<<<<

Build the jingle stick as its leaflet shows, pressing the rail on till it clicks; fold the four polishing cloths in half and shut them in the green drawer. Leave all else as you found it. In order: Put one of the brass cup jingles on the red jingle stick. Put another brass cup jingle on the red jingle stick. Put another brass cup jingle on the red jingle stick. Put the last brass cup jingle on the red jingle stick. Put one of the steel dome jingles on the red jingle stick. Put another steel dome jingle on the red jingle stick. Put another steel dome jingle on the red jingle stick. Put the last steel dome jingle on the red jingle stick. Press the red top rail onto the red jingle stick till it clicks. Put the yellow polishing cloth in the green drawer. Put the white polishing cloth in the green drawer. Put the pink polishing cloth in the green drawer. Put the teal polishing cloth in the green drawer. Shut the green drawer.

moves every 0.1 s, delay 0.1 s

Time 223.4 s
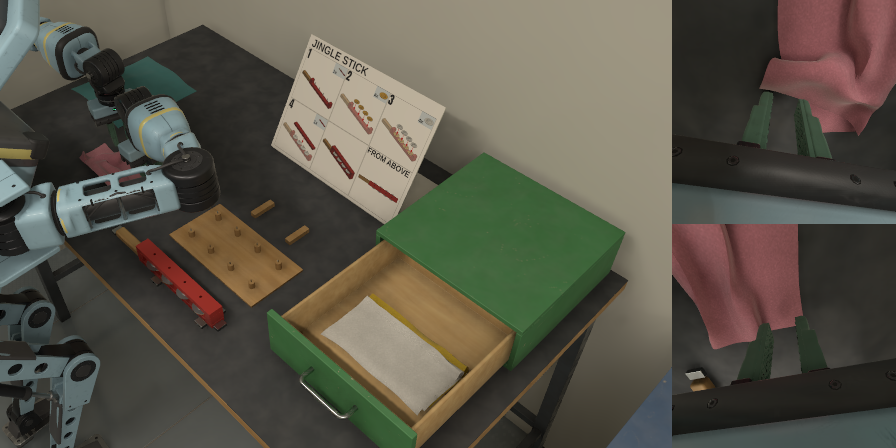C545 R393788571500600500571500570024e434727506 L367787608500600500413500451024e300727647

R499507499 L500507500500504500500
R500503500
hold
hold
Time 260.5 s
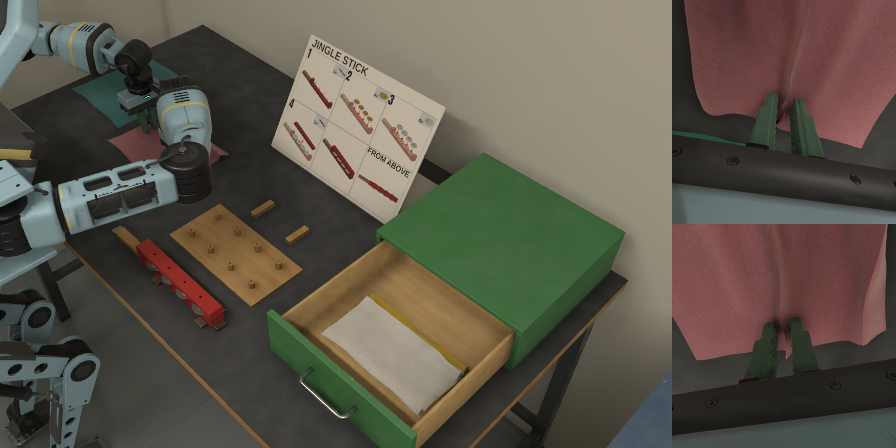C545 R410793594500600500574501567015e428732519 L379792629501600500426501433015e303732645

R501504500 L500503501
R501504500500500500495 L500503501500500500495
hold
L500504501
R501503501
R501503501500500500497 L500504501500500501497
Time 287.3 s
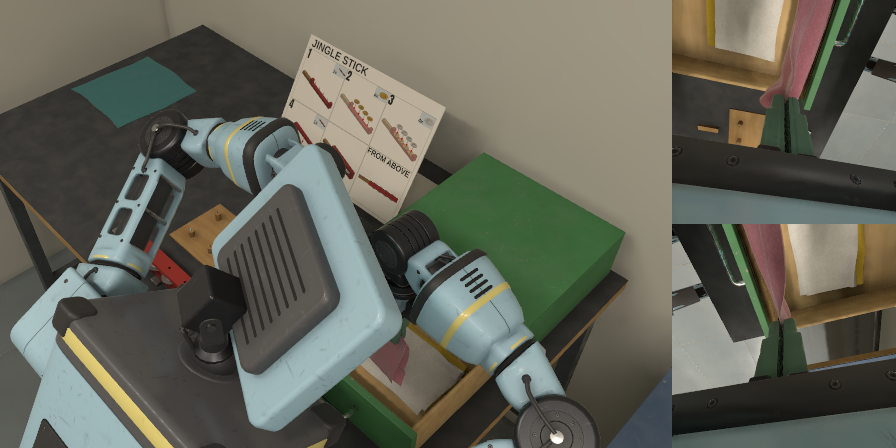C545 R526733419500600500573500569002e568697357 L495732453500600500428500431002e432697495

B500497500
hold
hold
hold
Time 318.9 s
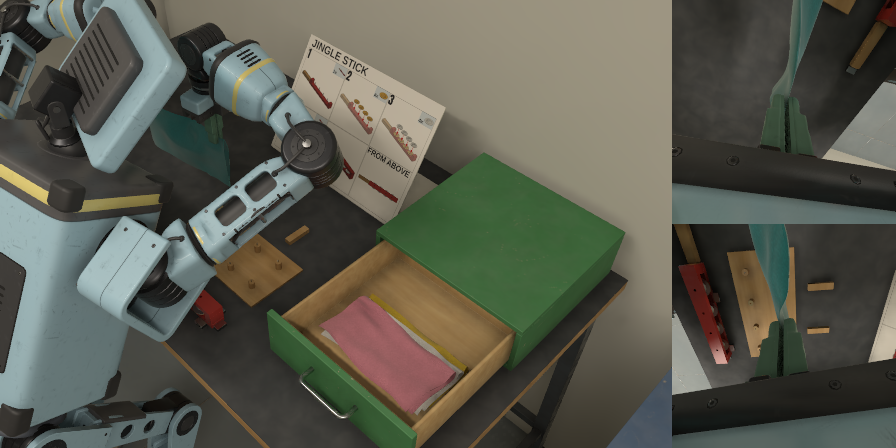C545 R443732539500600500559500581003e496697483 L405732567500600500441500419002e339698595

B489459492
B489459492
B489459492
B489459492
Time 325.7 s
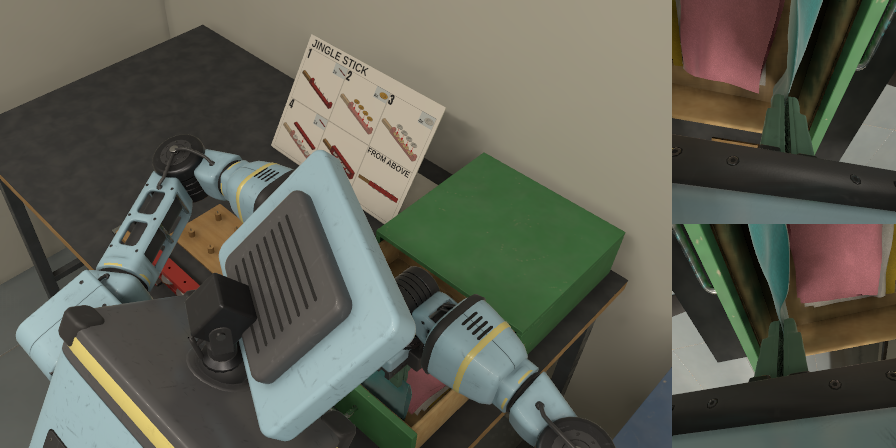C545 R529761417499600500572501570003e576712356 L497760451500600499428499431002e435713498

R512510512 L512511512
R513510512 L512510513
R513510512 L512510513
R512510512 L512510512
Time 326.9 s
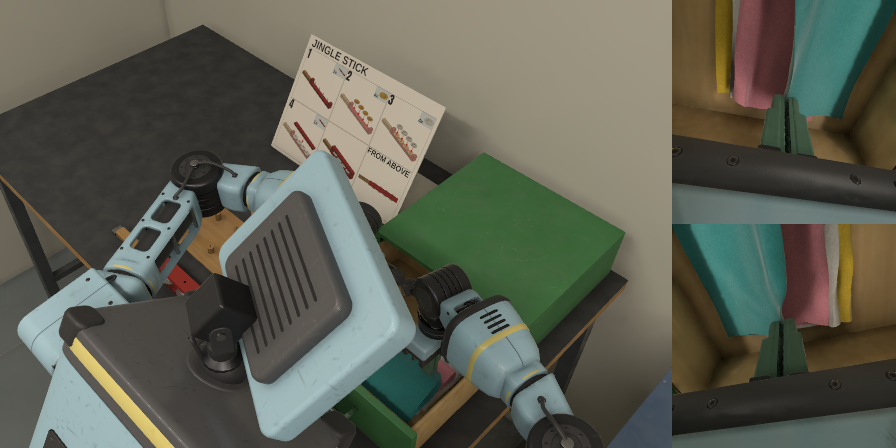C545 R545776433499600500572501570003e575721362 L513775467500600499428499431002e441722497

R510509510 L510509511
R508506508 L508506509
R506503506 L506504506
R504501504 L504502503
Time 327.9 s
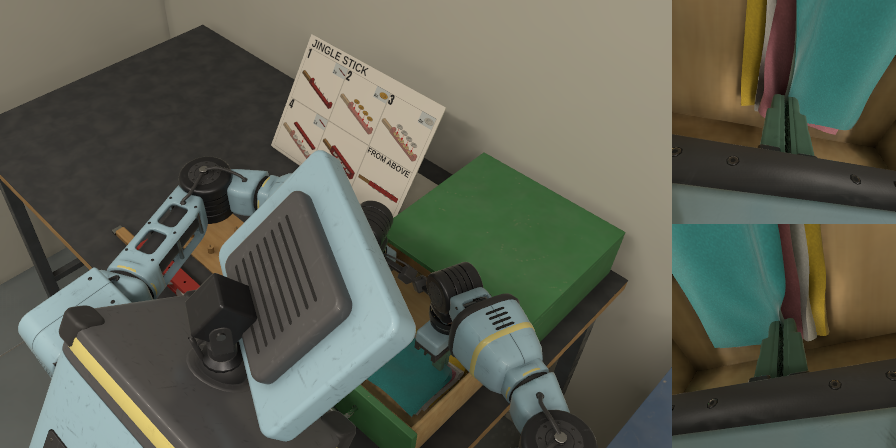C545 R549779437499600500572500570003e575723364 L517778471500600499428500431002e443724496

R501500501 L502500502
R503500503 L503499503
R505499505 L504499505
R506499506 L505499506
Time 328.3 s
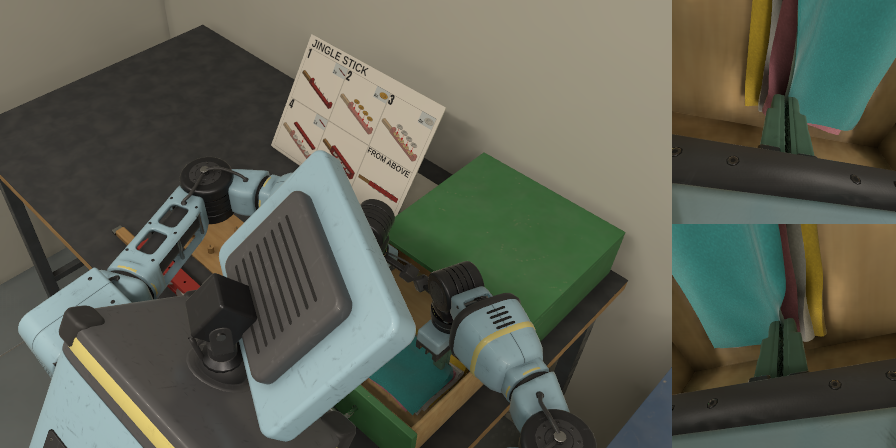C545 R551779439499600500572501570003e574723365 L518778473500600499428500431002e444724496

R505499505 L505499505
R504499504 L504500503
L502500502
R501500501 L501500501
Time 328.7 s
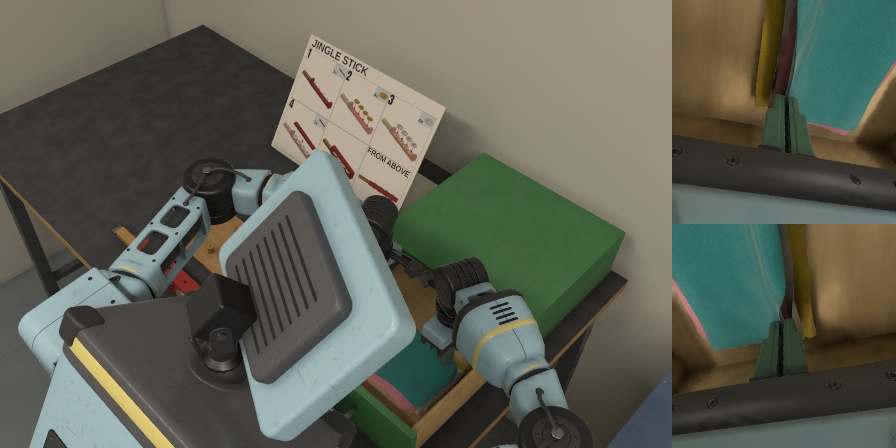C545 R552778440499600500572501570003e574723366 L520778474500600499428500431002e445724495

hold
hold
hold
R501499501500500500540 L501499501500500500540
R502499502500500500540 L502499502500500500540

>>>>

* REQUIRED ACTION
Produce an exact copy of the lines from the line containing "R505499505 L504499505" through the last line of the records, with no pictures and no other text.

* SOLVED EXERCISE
R505499505 L504499505
R506499506 L505499506
Time 328.3 s
C545 R551779439499600500572501570003e574723365 L518778473500600499428500431002e444724496

R505499505 L505499505
R504499504 L504500503
L502500502
R501500501 L501500501
Time 328.7 s
C545 R552778440499600500572501570003e574723366 L520778474500600499428500431002e445724495

hold
hold
hold
R501499501500500500540 L501499501500500500540
R502499502500500500540 L502499502500500500540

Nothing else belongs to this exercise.